Pivotal discovery in quantum and classical information processing
Working with theorists in the University of Chicago's Pritzker School of Molecular Engineering, researchers in the U.S. Department of Energy's (DOE) Argonne National Laboratory have achieved a scientific control that is a first of its kind. They demonstrated a novel approach that allows real-time control of the interactions between microwave photons and magnons, potentially leading to advances in electronic devices and quantum signal processing.
Microwave photons are elementary particles forming the electromagnetic waves that we use for wireless communications. On the other hand, magnons are the elementary particles forming what scientists call "spin waves"—wave-like disturbances in an ordered array of microscopic aligned spins that can occur in certain magnetic materials.
Microwave photon-magnon interaction has emerged in recent years as a promising platform for both classical and quantum information processing. Yet, this interaction had proved impossible to manipulate in real time, until now.
"Before our discovery, controlling the photon-magnon interaction was like shooting an arrow into the air," said Xufeng Zhang, an assistant scientist in the Center for Nanoscale Materials, a DOE User Facility at Argonne, and the corresponding author of this work. "One has no control at all over that arrow once in flight."
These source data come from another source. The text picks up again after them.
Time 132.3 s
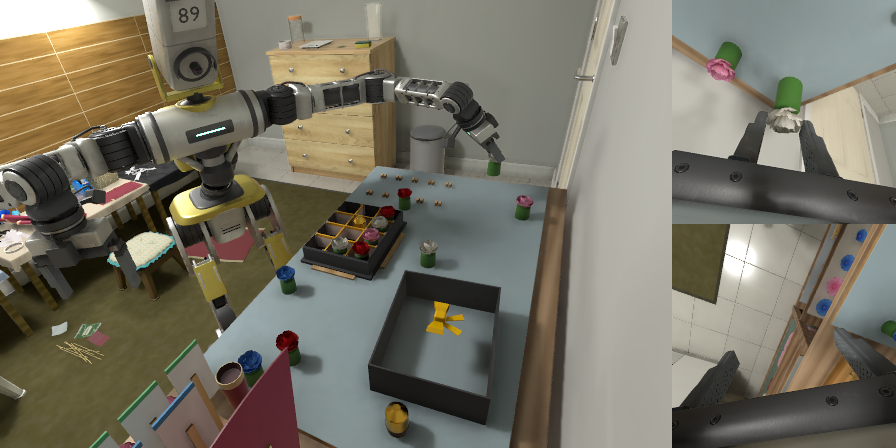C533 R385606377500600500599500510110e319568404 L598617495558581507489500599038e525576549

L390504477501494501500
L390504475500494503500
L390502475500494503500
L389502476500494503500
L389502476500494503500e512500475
The team's discovery has changed that. "Now, it is more like flying a drone, where we can guide and control its flight electronically," said Zhang.
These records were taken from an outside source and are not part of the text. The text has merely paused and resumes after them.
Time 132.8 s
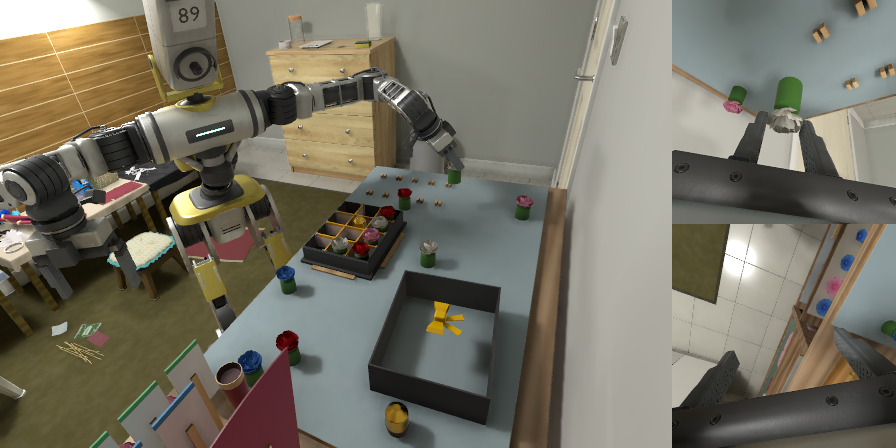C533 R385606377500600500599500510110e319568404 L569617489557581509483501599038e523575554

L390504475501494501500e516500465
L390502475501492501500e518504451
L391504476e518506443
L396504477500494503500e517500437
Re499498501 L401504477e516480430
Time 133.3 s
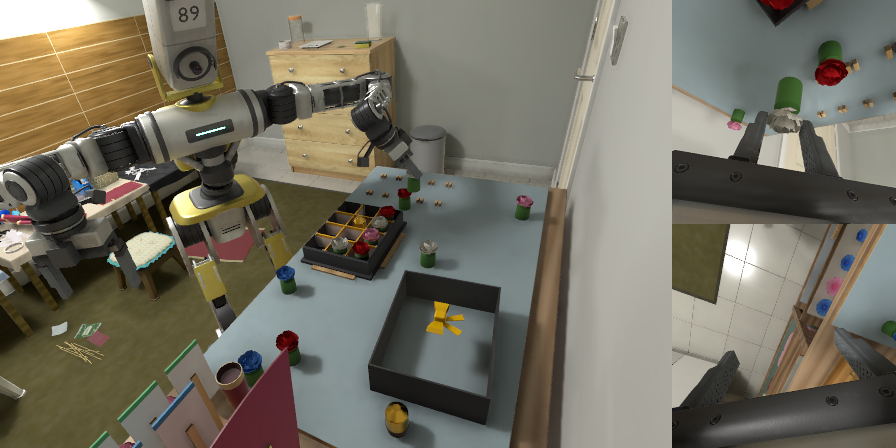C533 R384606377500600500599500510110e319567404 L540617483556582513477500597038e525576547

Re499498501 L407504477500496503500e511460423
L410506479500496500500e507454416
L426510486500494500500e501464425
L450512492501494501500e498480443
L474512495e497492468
By smart engineering, the team employs an electrical signal to periodically alter the magnon vibrational frequency and thereby induce effective magnon-photon interaction. The result is a first-ever microwave-magnonic device with on-demand tunability.
The team's device can control the strength of the photon-magnon interaction at any point as information is being transferred between photons and magnons. It can even completely turn the interaction on and off. With this tuning capability, scientists can process and manipulate information in ways that far surpass present-day hybrid magnonic devices.
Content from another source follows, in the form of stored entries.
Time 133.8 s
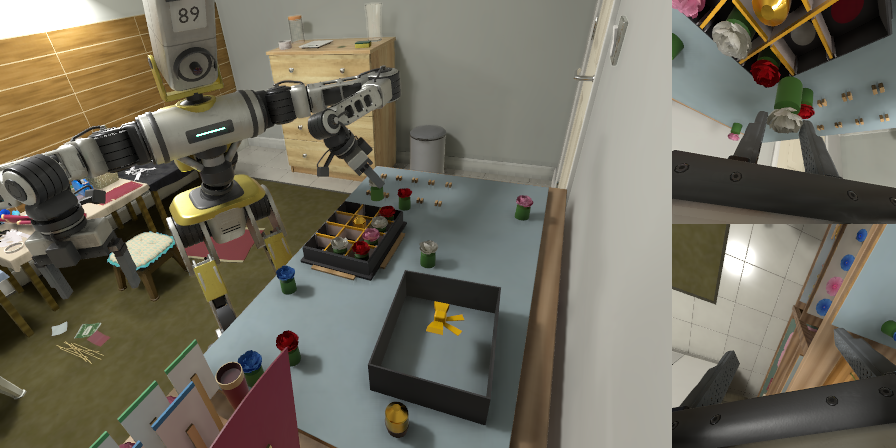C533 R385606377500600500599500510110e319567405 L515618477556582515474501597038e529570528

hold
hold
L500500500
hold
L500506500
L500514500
"Researchers have been searching for a way to control this interaction for the past few years," noted Zhang. The team's discovery opens a new direction for magnon-based signal processing and should lead to electronic devices with new capabilities. It may also enable important applications for quantum signal processing, where microwave-magnonic interactions are being explored as a promising candidate for transferring information between different quantum systems.
The DOE Office of Basic Energy Sciences supported this research, which was published in Physical Review Letters.